ANALYSISContingent valuation estimates for environmental goods: Validity and reliability
Introduction
The contingent valuation method (CV) has become a recognised tool for estimating non-market values coherent with underlying Hicksian postulates. This method allows eliciting monetary values of environmental goods and services that are not reflected in market prices. Over 10,000 CV studies have been undertaken world-wide (Haab et al., 2020) and, even when academics seem to overstate the relevance of their estimates on policy making (Tinch et al., 2019), policy-makers and practitioners already rely on this method to assess policy impacts and inform litigation cases (Hanley and Czajkowski, 2019).
Despite its pragmatic acceptance in public policy evaluation, the application of CV-based estimates in decision-making remains controversial, as critics still question the accuracy (or even the capacity) of CV to reflect non-market values (Hausman, 2012; Maas and Svorenčík, 2017; McFadden and Train, 2017). According to Bishop and Boyle (2019), assessing CV accuracy involves evaluating both validity and reliability of the method. Assessing validity relates to bias, while reliability is about variance. As Mitchell and Carson (1989) state, “the validity of a measure is the degree to which it measures the theoretical construct under investigation. This construct is, in the nature of things, unobservable; all we can do is to obtain imperfect measurements of that entity” (p. 190). The construct that CV studies try to elicit is one of the Hicksian surplus values. It implies that the statistical expectation of an estimated mean of WTP equals to the true mean for the good being valued. Critics of the CV method argue that elicited values suffer from serious biases that make the method invalid to quantify non-market values. Yet, the increasing number of CV applications and their uptake in policy evaluation point towards a situation where a value is better than no-value. The main obstacle to assess validity is the fact that the true market value is unknown (Reiling et al., 1990) and there is no benchmark against which to evaluate whether values are biased or not. Economists supporting CV argue that a meticulous design and analysis of the valuation application can minimize bias (Johnston et al., 2017). Moreover, due to the lack of benchmarks, studies testing for validity have focused mainly on comparing CV estimates with values obtained from estimates from alternative non-market valuation methods and testing whether their findings are consistent against assumed economic principles (Bishop et al., 1995; Vossler and Kerkvliet, 2003; Vossler et al., 2003; Bishop and Boyle, 2019).

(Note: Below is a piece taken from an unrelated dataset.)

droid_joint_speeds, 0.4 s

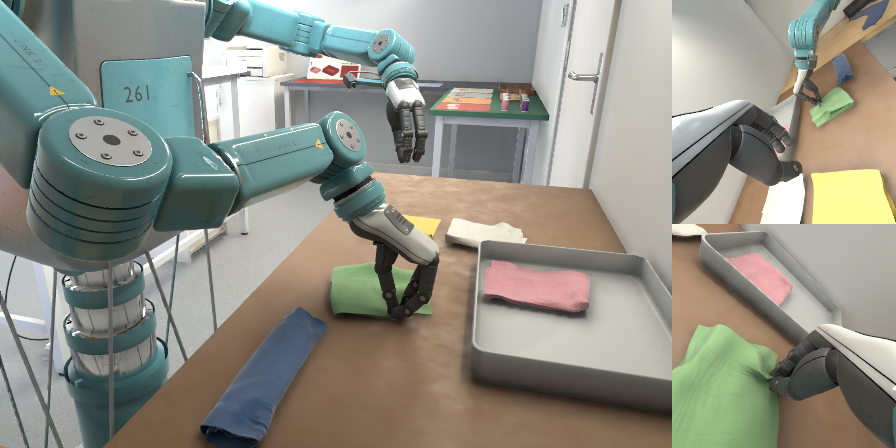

Evaluating accuracy of CV estimates also requires analysing their reliability (Carson et al., 1997). Reliability refers to the variability of the estimates inferred in CV applications. If the variance of the estimated mean is larger than the true population variability, the estimated WTP might not be trustworthy (Reiling et al., 1990). In this paper, we focus on a specific form of reliability, known as temporal reliability or temporal stability1 (McConnell et al., 1998). Temporal stability of values can also be considered an indicator of reliability because the values can be replicated by follow-up applications (Bliem et al., 2012), and shows the capacity to recover the same estimates for the same value at different points in time if preferences are invariant. Indeed, preference stability is one of the key assumptions of marginalist economic analysis. While this has been contested by behavioural economists even for financial assets and traders, in environmental valuation preference instability has been used as evidence of lack of reliability, claiming that stated preference methods do not elicit preferences, rather they co-construct them (Bateman et al., 2008).
Several authors have pointed out that tests of validity and reliability ought to be more routinely integrated in stated preference methods (Rakotonarivo et al., 2016; Oerlemans et al., 2016; Wang et al., 2016). Building on this, the objective of this paper is to provide additional evidence about the accuracy of the CV method to estimate well-founded non-market values, assessing both validity and reliability. This study focuses on WTP estimates for ecological status improvements coming from two CV surveys delivered in 2010 and 2017 for the case of the Mar Menor coastal lagoon (SE Spain).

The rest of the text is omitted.